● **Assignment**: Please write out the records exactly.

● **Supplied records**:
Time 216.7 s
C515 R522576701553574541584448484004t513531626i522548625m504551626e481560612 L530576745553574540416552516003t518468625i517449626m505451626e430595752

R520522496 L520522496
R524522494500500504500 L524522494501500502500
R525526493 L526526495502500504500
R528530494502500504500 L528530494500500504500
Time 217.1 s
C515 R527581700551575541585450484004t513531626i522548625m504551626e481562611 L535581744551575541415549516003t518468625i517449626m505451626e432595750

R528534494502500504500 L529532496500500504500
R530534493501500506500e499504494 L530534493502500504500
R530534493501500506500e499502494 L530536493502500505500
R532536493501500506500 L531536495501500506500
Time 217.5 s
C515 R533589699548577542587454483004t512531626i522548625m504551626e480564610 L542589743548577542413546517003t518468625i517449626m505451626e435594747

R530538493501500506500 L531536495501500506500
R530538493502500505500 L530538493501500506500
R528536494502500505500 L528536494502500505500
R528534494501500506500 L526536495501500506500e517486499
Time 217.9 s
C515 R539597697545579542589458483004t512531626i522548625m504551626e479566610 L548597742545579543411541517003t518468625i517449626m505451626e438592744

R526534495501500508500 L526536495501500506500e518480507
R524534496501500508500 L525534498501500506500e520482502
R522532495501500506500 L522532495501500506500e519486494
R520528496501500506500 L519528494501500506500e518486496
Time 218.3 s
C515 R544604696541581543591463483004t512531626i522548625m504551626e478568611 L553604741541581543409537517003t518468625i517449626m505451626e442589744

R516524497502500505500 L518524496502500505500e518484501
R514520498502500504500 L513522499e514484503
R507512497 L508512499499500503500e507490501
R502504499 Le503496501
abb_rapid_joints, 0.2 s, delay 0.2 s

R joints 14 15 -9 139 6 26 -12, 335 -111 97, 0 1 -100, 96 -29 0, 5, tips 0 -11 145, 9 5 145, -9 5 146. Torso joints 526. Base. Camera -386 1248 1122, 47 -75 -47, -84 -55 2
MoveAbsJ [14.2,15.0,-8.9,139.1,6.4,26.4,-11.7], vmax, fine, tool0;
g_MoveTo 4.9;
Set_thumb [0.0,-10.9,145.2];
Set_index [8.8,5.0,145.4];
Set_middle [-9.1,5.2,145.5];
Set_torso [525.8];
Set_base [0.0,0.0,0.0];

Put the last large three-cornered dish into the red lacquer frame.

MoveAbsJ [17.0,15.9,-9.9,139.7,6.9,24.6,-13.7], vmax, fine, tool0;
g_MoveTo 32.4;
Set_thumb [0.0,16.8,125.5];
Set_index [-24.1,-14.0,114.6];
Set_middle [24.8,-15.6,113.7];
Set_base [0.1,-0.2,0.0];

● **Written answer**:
Time 216.7 s
C515 R522576701553574541584448484004t513531626i522548625m504551626e481560612 L530576745553574540416552516003t518468625i517449626m505451626e430595752

R520522496 L520522496
R524522494500500504500 L524522494501500502500
R525526493 L526526495502500504500
R528530494502500504500 L528530494500500504500
Time 217.1 s
C515 R527581700551575541585450484004t513531626i522548625m504551626e481562611 L535581744551575541415549516003t518468625i517449626m505451626e432595750

R528534494502500504500 L529532496500500504500
R530534493501500506500e499504494 L530534493502500504500
R530534493501500506500e499502494 L530536493502500505500
R532536493501500506500 L531536495501500506500
Time 217.5 s
C515 R533589699548577542587454483004t512531626i522548625m504551626e480564610 L542589743548577542413546517003t518468625i517449626m505451626e435594747

R530538493501500506500 L531536495501500506500
R530538493502500505500 L530538493501500506500
R528536494502500505500 L528536494502500505500
R528534494501500506500 L526536495501500506500e517486499
Time 217.9 s
C515 R539597697545579542589458483004t512531626i522548625m504551626e479566610 L548597742545579543411541517003t518468625i517449626m505451626e438592744

R526534495501500508500 L526536495501500506500e518480507
R524534496501500508500 L525534498501500506500e520482502
R522532495501500506500 L522532495501500506500e519486494
R520528496501500506500 L519528494501500506500e518486496
Time 218.3 s
C515 R544604696541581543591463483004t512531626i522548625m504551626e478568611 L553604741541581543409537517003t518468625i517449626m505451626e442589744

R516524497502500505500 L518524496502500505500e518484501
R514520498502500504500 L513522499e514484503
R507512497 L508512499499500503500e507490501
R502504499 Le503496501
abb_rapid_joints, 0.2 s, delay 0.2 s

R joints 14 15 -9 139 6 26 -12, 335 -111 97, 0 1 -100, 96 -29 0, 5, tips 0 -11 145, 9 5 145, -9 5 146. Torso joints 526. Base. Camera -386 1248 1122, 47 -75 -47, -84 -55 2
MoveAbsJ [14.2,15.0,-8.9,139.1,6.4,26.4,-11.7], vmax, fine, tool0;
g_MoveTo 4.9;
Set_thumb [0.0,-10.9,145.2];
Set_index [8.8,5.0,145.4];
Set_middle [-9.1,5.2,145.5];
Set_torso [525.8];
Set_base [0.0,0.0,0.0];

Put the last large three-cornered dish into the red lacquer frame.

MoveAbsJ [17.0,15.9,-9.9,139.7,6.9,24.6,-13.7], vmax, fine, tool0;
g_MoveTo 32.4;
Set_thumb [0.0,16.8,125.5];
Set_index [-24.1,-14.0,114.6];
Set_middle [24.8,-15.6,113.7];
Set_base [0.1,-0.2,0.0];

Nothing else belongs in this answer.